Imagine if there was a way to conduct torture on someone without leaving one mark on their body. Virtural Reality is the currently being used to heightened the experience and give a person an euforia of being in a videos game. Image there is a walls covered in geometric patterns that literally hurt to look at. In the corner are a polygonal bed and bench canted at angles that make them impossible to sit on. The floor is cluttered with a gridwork of bricks rendering it impossible to walk any direction but forward.

It sounds like a computer model of the exact opposite of Fung Shui, but it’s quite real.
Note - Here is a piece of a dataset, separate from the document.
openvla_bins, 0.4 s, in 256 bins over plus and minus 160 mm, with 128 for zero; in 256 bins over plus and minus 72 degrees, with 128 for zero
Built by anarchists fighting in the Spanish Civil War, the so-called psychotechnic torture cell used turn-of-the-century perceptual concepts in abstract art to maximize sensory disruption, subverting prisoners’ senses to drive them mad.

It’s a bizarre example of the kind of mind-games that’s possible when someone has the means of shaping your reality—something modern technology now allows us to do like never before.

Virtual reality is being trumpeted as a platform for everything from war training to video games to treating PTSD. But given how powerful VR is becoming, and how widely used it’s evidently going to become, one logical misuse is especially disturbing: torture.

To be clear, there’s no evidence of VR being used to press people for information the way sound, rectal feeding, and other horrors were applied by the CIA in its secret prisons. But where the imagination goes, reality has often followed. And when it comes to torture, a simulation can be just as impactful as the real thing. “In mental health, perceptions are reality,” says Dr. Asher Aladjem of Bellevue’s Program for Survivors of Torture, “so if you think you are being tortured, you are being tortured.”